Comment 9 Allon Mureinik 2016-03-28 14:57:23 UTC
(In reply to Maor from comment #7)
> Looks like the problem was resolved in the customer environment after he
> fixed the permissions on the Storage Domain
> 
> I was trying to investigate the spmStart process in VDSM and it looks like
> the spm start operation iterates over all the active Storage Domains in the
> storage pool and tries to call _realProduce (see [1]) for each one.
> One of those Storage Domains is the Export Storage Domain, and since there
> was a permission issue the operation of spmStart failed.
So what's the remaining action item here?

Comment 10 Maor 2016-03-28 22:29:51 UTC
(In reply to Allon Mureinik from comment #9)
> (In reply to Maor from comment #7)
> > Looks like the problem was resolved in the customer environment after he
> > fixed the permissions on the Storage Domain
> > 
> > I was trying to investigate the spmStart process in VDSM and it looks like
> > the spm start operation iterates over all the active Storage Domains in the
> > storage pool and tries to call _realProduce (see [1]) for each one.
> > One of those Storage Domains is the Export Storage Domain, and since there
> > was a permission issue the operation of spmStart failed.
> So what's the remaining action item here?

It depends what are we plan to do with the SPM, this issue can be solved as part of the SPM removal.

Comment 11 Yaniv Lavi 2016-03-29 09:20:38 UTC
I would want a clear error in the manager to say this is the issue. The main problem here is that you need to dig to get the permission error.

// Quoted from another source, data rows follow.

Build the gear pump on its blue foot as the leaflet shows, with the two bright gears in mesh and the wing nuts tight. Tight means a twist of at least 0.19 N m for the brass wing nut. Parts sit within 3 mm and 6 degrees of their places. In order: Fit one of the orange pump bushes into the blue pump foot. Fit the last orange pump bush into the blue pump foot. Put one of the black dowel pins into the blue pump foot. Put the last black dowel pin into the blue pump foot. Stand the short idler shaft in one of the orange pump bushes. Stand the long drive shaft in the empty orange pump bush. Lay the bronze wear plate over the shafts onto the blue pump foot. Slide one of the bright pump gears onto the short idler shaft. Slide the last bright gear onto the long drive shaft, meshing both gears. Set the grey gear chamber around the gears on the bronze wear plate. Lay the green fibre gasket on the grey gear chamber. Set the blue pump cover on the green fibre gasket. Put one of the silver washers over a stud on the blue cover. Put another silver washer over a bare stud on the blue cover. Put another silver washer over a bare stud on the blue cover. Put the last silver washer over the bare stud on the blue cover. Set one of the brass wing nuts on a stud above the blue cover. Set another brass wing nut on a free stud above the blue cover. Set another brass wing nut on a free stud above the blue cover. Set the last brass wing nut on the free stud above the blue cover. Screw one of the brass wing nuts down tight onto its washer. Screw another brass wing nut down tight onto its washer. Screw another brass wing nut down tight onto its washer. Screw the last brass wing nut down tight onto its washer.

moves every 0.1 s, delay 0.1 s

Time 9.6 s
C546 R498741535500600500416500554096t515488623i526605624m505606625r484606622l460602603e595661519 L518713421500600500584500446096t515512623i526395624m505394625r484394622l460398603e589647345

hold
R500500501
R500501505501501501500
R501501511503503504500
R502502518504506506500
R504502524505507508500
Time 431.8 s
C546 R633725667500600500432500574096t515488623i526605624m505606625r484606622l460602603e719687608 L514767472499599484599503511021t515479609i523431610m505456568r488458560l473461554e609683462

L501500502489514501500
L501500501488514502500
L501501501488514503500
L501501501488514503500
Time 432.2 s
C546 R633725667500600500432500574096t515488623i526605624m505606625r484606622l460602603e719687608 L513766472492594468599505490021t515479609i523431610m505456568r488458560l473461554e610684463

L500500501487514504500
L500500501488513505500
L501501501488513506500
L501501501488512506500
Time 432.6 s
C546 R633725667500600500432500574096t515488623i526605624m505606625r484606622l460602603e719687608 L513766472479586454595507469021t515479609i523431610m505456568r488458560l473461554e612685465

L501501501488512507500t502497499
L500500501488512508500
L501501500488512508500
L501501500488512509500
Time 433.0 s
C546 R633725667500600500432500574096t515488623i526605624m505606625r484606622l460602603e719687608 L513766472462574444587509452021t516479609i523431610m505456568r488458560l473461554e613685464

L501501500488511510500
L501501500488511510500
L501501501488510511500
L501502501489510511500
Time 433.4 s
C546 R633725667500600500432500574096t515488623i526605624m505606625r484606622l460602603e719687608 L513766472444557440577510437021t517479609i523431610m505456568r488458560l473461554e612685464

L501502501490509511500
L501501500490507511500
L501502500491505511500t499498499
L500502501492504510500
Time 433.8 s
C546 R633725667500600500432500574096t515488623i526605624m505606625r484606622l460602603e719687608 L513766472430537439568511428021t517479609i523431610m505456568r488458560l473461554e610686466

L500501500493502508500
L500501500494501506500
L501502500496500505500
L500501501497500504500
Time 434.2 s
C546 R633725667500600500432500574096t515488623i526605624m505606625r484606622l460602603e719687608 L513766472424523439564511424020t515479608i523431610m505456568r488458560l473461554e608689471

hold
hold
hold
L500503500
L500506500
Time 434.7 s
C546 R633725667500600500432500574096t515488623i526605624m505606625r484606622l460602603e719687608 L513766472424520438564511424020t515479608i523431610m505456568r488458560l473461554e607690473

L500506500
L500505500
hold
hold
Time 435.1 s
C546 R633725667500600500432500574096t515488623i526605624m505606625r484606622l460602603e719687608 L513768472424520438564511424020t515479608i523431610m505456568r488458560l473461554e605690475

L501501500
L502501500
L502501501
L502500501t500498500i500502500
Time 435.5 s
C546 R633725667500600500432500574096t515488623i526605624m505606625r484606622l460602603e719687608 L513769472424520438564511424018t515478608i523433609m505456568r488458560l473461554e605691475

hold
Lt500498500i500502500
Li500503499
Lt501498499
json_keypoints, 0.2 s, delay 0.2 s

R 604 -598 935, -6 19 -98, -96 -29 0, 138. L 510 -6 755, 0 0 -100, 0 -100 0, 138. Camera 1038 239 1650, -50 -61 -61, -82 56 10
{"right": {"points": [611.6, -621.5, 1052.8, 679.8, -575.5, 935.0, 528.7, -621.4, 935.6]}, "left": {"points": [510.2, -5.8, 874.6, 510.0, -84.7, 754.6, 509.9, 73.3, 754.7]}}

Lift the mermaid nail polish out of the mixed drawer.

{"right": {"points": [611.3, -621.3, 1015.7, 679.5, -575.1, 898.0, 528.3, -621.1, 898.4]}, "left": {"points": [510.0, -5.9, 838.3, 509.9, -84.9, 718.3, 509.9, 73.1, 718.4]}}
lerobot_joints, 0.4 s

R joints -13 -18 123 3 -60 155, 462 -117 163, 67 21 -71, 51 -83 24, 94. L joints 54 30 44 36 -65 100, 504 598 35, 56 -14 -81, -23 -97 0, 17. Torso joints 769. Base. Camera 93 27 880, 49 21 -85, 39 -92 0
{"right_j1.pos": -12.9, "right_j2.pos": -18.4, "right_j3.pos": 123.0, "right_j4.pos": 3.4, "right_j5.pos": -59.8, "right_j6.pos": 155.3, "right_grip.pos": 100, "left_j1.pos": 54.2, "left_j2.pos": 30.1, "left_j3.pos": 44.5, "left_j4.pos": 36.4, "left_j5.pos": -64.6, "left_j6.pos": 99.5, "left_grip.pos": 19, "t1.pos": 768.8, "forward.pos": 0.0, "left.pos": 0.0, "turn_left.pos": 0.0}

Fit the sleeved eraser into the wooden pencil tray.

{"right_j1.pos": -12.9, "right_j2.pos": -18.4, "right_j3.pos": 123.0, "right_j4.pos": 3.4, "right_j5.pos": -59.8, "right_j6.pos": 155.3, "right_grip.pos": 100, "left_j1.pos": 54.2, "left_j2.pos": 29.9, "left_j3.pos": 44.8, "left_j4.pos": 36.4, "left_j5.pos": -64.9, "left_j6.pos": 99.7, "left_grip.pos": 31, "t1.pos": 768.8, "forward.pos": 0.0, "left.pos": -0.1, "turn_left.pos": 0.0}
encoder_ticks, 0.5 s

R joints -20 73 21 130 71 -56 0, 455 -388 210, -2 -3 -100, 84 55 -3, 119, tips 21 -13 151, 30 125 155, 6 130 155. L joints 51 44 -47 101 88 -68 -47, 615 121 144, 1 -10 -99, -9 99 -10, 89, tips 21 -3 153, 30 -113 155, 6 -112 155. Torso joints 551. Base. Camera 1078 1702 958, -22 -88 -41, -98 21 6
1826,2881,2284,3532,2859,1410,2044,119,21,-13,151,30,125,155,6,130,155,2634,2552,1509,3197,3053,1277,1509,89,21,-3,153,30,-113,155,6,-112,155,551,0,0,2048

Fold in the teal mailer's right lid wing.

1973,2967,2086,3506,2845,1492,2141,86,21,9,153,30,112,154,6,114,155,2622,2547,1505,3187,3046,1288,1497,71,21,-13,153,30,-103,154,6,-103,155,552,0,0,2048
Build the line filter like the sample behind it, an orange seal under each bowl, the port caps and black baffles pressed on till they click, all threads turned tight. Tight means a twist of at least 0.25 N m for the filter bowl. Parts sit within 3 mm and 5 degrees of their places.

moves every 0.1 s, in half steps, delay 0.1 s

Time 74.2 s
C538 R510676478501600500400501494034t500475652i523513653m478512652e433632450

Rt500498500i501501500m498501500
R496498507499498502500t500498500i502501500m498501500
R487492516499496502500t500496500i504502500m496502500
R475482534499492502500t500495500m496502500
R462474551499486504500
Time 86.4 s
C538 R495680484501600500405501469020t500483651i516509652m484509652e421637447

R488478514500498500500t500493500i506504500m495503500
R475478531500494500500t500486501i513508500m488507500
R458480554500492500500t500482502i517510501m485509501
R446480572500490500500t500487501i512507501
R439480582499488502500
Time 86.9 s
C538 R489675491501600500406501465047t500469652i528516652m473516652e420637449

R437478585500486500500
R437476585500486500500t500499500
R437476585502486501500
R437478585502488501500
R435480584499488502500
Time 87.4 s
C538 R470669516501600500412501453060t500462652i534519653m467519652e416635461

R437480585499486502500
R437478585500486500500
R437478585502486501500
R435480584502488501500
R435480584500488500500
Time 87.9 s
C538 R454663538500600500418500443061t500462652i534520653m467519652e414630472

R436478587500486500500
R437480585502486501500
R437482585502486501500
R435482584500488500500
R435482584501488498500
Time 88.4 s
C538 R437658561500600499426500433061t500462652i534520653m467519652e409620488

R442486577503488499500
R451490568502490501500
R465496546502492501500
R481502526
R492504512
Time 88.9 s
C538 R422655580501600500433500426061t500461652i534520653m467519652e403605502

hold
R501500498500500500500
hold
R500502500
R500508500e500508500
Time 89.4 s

Comment 12 Maor 2016-05-04 11:07:14 UTC
Created attachment 1153789 [details]
audit_log_error

Comment 13 Maor 2016-05-04 11:10:33 UTC
Looks like we already have an audit log indicating there was a permissions error (see Comment 12), probably due to fix https://gerrit.ovirt.org/#/c/54958/.
Moving this bug to Currentrelease status, please feel free to re-open if there is an issue that needs to be addressed.